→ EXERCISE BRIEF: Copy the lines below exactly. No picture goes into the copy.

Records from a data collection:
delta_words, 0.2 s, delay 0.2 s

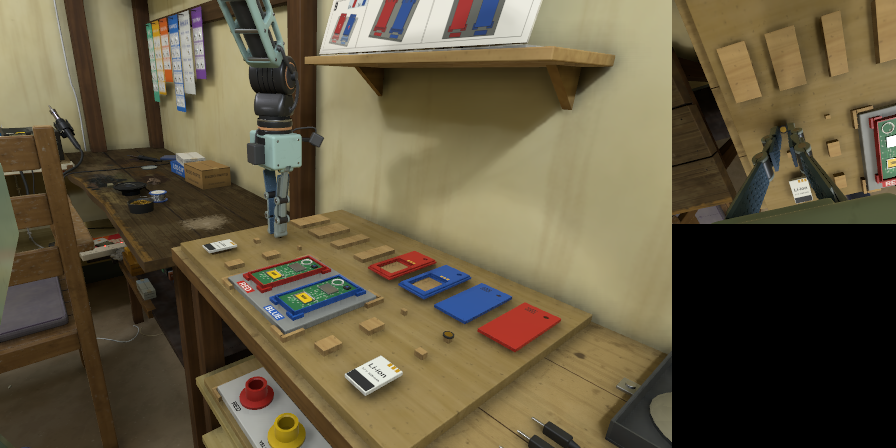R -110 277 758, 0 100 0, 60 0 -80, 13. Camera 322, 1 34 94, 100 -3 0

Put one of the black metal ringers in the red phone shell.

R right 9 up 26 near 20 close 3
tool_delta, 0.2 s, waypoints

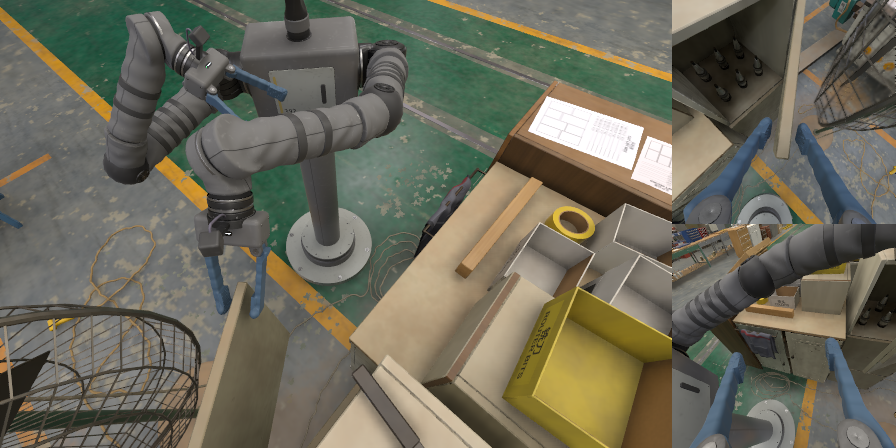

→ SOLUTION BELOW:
delta_words, 0.2 s, delay 0.2 s

R -110 277 758, 0 100 0, 60 0 -80, 13. Camera 322, 1 34 94, 100 -3 0

Put one of the black metal ringers in the red phone shell.

R right 9 up 26 near 20 close 3
tool_delta, 0.2 s, waypoints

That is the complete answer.